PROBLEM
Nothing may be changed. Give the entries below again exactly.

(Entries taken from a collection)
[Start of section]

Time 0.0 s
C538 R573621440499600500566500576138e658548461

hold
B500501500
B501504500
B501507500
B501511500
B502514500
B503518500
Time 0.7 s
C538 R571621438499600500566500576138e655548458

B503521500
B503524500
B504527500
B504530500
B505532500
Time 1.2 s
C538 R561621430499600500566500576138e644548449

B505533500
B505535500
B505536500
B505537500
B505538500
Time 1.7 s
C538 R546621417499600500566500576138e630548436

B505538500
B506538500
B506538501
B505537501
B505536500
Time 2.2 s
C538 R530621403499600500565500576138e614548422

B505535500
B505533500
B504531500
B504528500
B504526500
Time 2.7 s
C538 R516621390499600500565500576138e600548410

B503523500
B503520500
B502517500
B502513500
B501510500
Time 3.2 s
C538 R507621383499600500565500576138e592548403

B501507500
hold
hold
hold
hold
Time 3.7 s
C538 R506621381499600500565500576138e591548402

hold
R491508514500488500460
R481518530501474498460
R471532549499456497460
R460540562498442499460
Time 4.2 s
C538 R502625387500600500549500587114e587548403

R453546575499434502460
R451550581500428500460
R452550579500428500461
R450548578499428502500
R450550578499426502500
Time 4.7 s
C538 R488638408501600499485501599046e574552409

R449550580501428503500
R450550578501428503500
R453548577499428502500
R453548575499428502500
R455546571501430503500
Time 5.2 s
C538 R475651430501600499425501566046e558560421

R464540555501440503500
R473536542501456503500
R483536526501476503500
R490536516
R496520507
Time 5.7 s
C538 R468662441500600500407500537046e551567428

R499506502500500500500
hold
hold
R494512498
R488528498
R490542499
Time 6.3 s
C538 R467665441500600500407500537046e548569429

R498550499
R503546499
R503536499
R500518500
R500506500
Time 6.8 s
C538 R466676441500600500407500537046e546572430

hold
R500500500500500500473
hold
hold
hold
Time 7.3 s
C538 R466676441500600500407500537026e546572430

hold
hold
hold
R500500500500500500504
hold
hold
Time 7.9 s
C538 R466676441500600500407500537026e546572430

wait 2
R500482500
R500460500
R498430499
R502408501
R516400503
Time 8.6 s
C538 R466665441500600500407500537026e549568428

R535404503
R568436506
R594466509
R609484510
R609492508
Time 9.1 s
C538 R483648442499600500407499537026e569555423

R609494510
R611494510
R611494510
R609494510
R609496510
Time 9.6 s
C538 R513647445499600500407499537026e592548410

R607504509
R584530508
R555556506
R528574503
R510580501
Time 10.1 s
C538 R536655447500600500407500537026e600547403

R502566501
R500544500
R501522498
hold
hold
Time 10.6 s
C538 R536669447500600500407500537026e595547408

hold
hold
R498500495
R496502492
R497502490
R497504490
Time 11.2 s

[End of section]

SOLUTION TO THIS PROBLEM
Time 0.0 s
C538 R573621440499600500566500576138e658548461

hold
B500501500
B501504500
B501507500
B501511500
B502514500
B503518500
Time 0.7 s
C538 R571621438499600500566500576138e655548458

B503521500
B503524500
B504527500
B504530500
B505532500
Time 1.2 s
C538 R561621430499600500566500576138e644548449

B505533500
B505535500
B505536500
B505537500
B505538500
Time 1.7 s
C538 R546621417499600500566500576138e630548436

B505538500
B506538500
B506538501
B505537501
B505536500
Time 2.2 s
C538 R530621403499600500565500576138e614548422

B505535500
B505533500
B504531500
B504528500
B504526500
Time 2.7 s
C538 R516621390499600500565500576138e600548410

B503523500
B503520500
B502517500
B502513500
B501510500
Time 3.2 s
C538 R507621383499600500565500576138e592548403

B501507500
hold
hold
hold
hold
Time 3.7 s
C538 R506621381499600500565500576138e591548402

hold
R491508514500488500460
R481518530501474498460
R471532549499456497460
R460540562498442499460
Time 4.2 s
C538 R502625387500600500549500587114e587548403

R453546575499434502460
R451550581500428500460
R452550579500428500461
R450548578499428502500
R450550578499426502500
Time 4.7 s
C538 R488638408501600499485501599046e574552409

R449550580501428503500
R450550578501428503500
R453548577499428502500
R453548575499428502500
R455546571501430503500
Time 5.2 s
C538 R475651430501600499425501566046e558560421

R464540555501440503500
R473536542501456503500
R483536526501476503500
R490536516
R496520507
Time 5.7 s
C538 R468662441500600500407500537046e551567428

R499506502500500500500
hold
hold
R494512498
R488528498
R490542499
Time 6.3 s
C538 R467665441500600500407500537046e548569429

R498550499
R503546499
R503536499
R500518500
R500506500
Time 6.8 s
C538 R466676441500600500407500537046e546572430

hold
R500500500500500500473
hold
hold
hold
Time 7.3 s
C538 R466676441500600500407500537026e546572430

hold
hold
hold
R500500500500500500504
hold
hold
Time 7.9 s
C538 R466676441500600500407500537026e546572430

wait 2
R500482500
R500460500
R498430499
R502408501
R516400503
Time 8.6 s
C538 R466665441500600500407500537026e549568428

R535404503
R568436506
R594466509
R609484510
R609492508
Time 9.1 s
C538 R483648442499600500407499537026e569555423

R609494510
R611494510
R611494510
R609494510
R609496510
Time 9.6 s
C538 R513647445499600500407499537026e592548410

R607504509
R584530508
R555556506
R528574503
R510580501
Time 10.1 s
C538 R536655447500600500407500537026e600547403

R502566501
R500544500
R501522498
hold
hold
Time 10.6 s
C538 R536669447500600500407500537026e595547408

hold
hold
R498500495
R496502492
R497502490
R497504490
Time 11.2 s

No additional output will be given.